Catherine Nowierski scite author profile

The corrosion resistance of titanium and its alloys is a desirable property for many applications in materials science. In this report, the properties of the passive oxide film (TiO2) were examined by scanning electrochemical microscopy (SECM). A homemade closed-loop scanning electrochemical microscope was used to study these properties at the micrometer scale using ferrocenemethanol (Fc) as the redox mediator. The experimental results showed that the passive properties of a well-polished ASTM Grade-2 titanium (Ti-2) sample differed from region to region as indicated by the different current responses of the ultramicroelectrode (UME) on the SECM images. Selected spots with high feedback tip current were examined more closely by additional scanning. It was concluded that active spots with high positive feedback current were indicative of reactive structures located along crystalline grain boundaries, especially at the triple points. This observation is confirmed by comparing SECM results with optical micrographs reported in the literature.

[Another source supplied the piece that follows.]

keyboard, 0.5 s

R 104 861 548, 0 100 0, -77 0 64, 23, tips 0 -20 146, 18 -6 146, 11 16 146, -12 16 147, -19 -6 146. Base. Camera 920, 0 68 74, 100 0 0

Previous metallographic investigations show these are the sites where the impurity iron content of the alloy congregates. This is confirmed by our experiments on scanning electron microscopy and energy dispersive X-ray analysis. For the first time, grain microstructure maps have been constructed on the SECM images, based on the above active sites. The properties of TiO2 films on Ti-2 were also assessed at various applied potentials. The reactivity of the oxide-covered Ti-2 surface increased and more active spots appeared when the Ti-2 bias potential was made more negative. This was attributed to oxide reduction (Ti(IV) to Ti(III)) and the onset of the absorption of hydrogen. The potential at which this change occurred varied at different sites on the scale of the grain structure (20−100 μm). These results demonstrate that SECM is a noninvasive analytical methodology that can provide insights into the structures and reactivities of Ti-2.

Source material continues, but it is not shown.